Antero, CNX, and Seneca all have their volumes gathered by related5 midstream entities. As do Appalachian privates like HG and Snyder Brothers, and IOCs like Repsol.
In today’s era of capital discipline, it is most efficient for E&Ps — not just those in Appalachia — to own their wellhead gathering. Unlike transmission, where gas volumes can and do flow in different directions depending on market conditions, wellhead gathering is, functionally, part of the upstream asset.
The midstream operator bears the upfront capex of building out a system of trunklines that’s only economic if the E&P continues to produce in that area for a long time. That typically means the midstream company insists on increasing rates over the life of the contract and/or minimum volume commitments. But the E&P bears the commodity price risk, and those rising rates and MVCs often incentivize suboptimal capital allocation during downward price cycles.
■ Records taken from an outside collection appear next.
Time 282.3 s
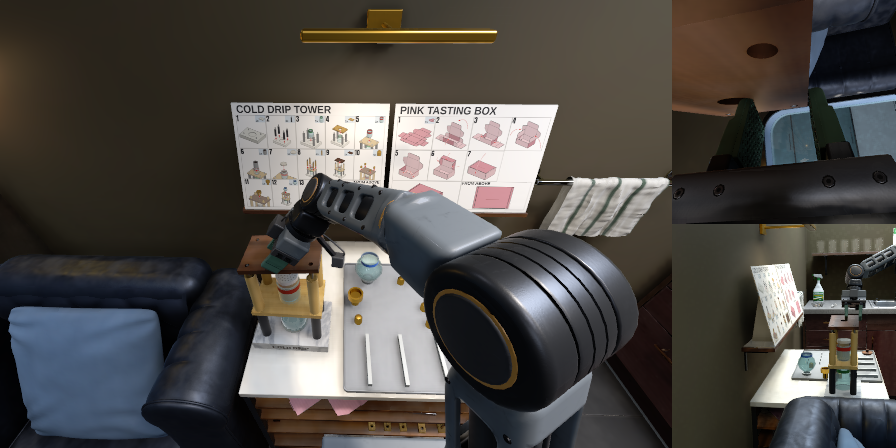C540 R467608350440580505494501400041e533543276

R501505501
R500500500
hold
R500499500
And the conditions in constrained Appalachia support E&P-gathering integration even more so:
Transmission constraints mean that production is not growing much, whereas in a play like the Haynesville, the gathering capex requirement could be less tenable for E&Ps
E&Ps bear not just significant commodity price level exposure but also major basis risk
In an environment of limited inventory, like in northeast Pennsylvania, midstream operators are highly exposed to potential volume declines
All roads lead to Oklahoma
So the corollary to its being efficient for E&Ps to do their own wellhead gathering in this era of capital discipline is that it may also be most efficient for midstream operators to own the upstream assets where they have significant pipe in the ground and therefore capital at risk. Put differently: E&Ps are exposed to declining inventory, but their midstream counterparties are more exposed — in this case, Williams, which I think is the most logical buyer of Coterra’s Marcellus position.
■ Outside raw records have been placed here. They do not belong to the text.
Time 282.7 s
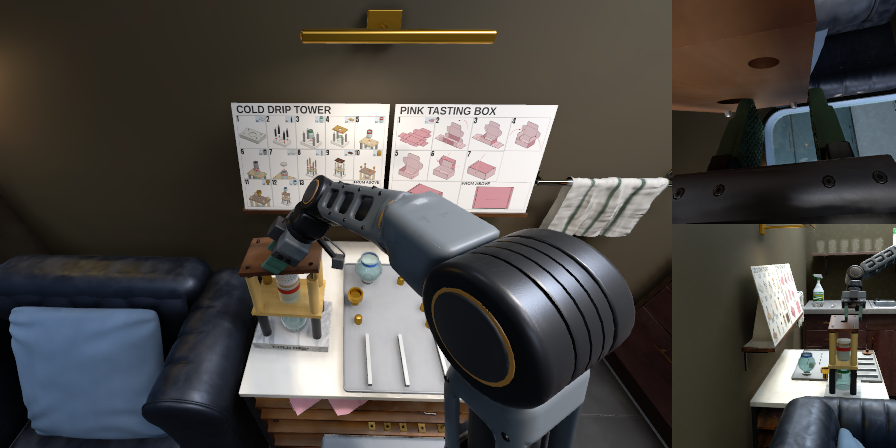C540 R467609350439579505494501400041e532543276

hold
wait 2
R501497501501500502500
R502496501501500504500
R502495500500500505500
Yes, Williams has recently (again) been an upstream seller, with a $1.5 billion sale of its Haynesville joint-venture asset6 to JERA announced last month. But it’s consistent for a midstream operator to want to exit a capital-intensive, growing E&P while still being interested in owning a more mature and capital-efficient upstream position — especially where it already has such a strategic interest.
Williams doesn’t break out volumes within its Northeast G&P segment, but I estimate the company gathers 2.5-3.0 Bcfd on the Susquehanna Supply Hub.7 Overall, Williams’s Northeast G&P business gathered about 10.8 Bcfd and generated $500 million of EBITDA in 3Q25.
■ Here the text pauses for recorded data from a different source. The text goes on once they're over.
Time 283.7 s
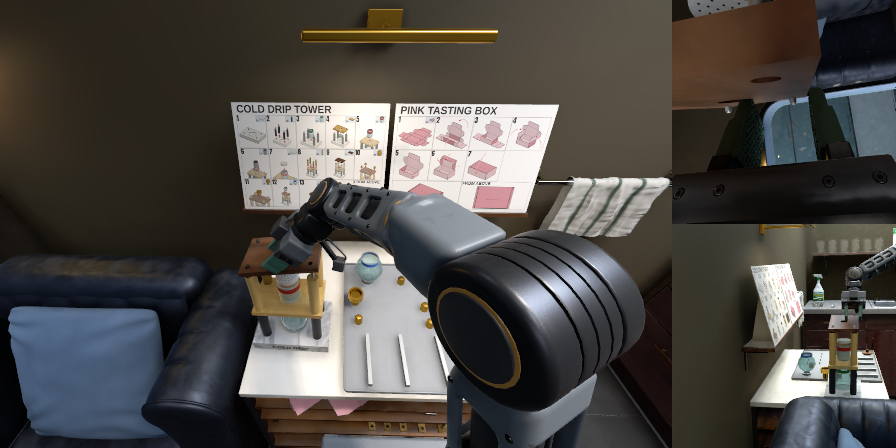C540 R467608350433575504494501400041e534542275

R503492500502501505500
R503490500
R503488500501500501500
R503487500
Beyond this gathering exposure, Transco could also be affected if Coterra’s production were to decline. The 350 BBtu/d of capacity Coterra holds to the Dominion Cove Point interconnect at Pleasant Valley isn’t at risk, given that northeast Pennsylvania is likely to remain the cheapest source of feedgas for Cove Point offtakers.
But Coterra also holds 750 BBtu/d of capacity to River Road, where the new Central Penn Line portion of Transco interconnects with the legacy mainline. Two-thirds expires in 2033 and one-third in 2036. All of this capacity8 is vulnerable to not being renewed if production declines, given that it terminates in a market that is upstream of typical Transco constraint points.
Sure, Williams could offer to negotiate its contracts with a potential upstream buyer — most likely Expand — to ensure this asset is competitive in the acquiring company’s portfolio, and that production doesn’t decline. But in a constrained basin, such alignment is genuinely difficult, for both the E&P and the midstream operator. For Williams, as with EQT, I expect vertical integration to deliver the best risk-adjusted returns.9
Call it a reminder that in Appalachia, the midstream always has its say, too.
Fun fact that I recently relearned while reading a research note that screened the deal as one of the best of the last 10 years: it was technically structured as an acquisition of Cimarex by Cabot.
But nonetheless, plenty of inventory to make the assets worth considerably more than their PDP value
Especially given how the Cimarex foray went
Seneca is the E&P division of National Fuel Gas, which unlike any other Appalachian E&P, also owns a gas utility. The company recently announced the purchase of another gas utility.
The exact financial structure varies, but in all three cases, these three midstream entities overwhelmingly serve the related E&P
Williams got this asset in the Chesapeake bankruptcy settlement, which should also tell you something about midstream exposure to E&Ps
The vast majority (maybe even all) of Coterra’s northeast Pennsylvania production is gathered onto this system. In the third quarter, Coterra reported net northeast Pennsylvania production of 2.1 Bcfd, and royalty rates are typically 20-25%.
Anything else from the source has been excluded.